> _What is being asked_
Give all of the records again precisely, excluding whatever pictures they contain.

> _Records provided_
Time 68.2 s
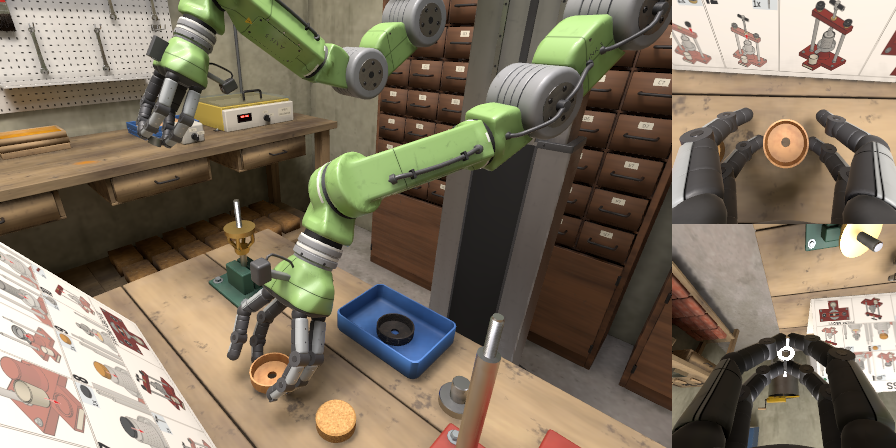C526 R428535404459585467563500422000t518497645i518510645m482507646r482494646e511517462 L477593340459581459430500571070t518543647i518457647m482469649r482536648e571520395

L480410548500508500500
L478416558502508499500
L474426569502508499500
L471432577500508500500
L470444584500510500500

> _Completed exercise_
Time 68.2 s
C526 R428535404459585467563500422000t518497645i518510645m482507646r482494646e511517462 L477593340459581459430500571070t518543647i518457647m482469649r482536648e571520395

L480410548500508500500
L478416558502508499500
L474426569502508499500
L471432577500508500500
L470444584500510500500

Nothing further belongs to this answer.